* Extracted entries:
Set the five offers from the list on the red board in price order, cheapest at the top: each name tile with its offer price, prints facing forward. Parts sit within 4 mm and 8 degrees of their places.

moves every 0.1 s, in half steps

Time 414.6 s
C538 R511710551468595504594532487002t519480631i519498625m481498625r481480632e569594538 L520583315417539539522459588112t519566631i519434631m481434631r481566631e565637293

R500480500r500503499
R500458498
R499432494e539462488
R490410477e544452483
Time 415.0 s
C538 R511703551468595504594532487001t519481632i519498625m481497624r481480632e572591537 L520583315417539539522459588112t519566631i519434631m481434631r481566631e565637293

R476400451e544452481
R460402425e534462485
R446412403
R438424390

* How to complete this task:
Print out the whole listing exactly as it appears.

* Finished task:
Set the five offers from the list on the red board in price order, cheapest at the top: each name tile with its offer price, prints facing forward. Parts sit within 4 mm and 8 degrees of their places.

moves every 0.1 s, in half steps

Time 414.6 s
C538 R511710551468595504594532487002t519480631i519498625m481498625r481480632e569594538 L520583315417539539522459588112t519566631i519434631m481434631r481566631e565637293

R500480500r500503499
R500458498
R499432494e539462488
R490410477e544452483
Time 415.0 s
C538 R511703551468595504594532487001t519481632i519498625m481497624r481480632e572591537 L520583315417539539522459588112t519566631i519434631m481434631r481566631e565637293

R476400451e544452481
R460402425e534462485
R446412403
R438424390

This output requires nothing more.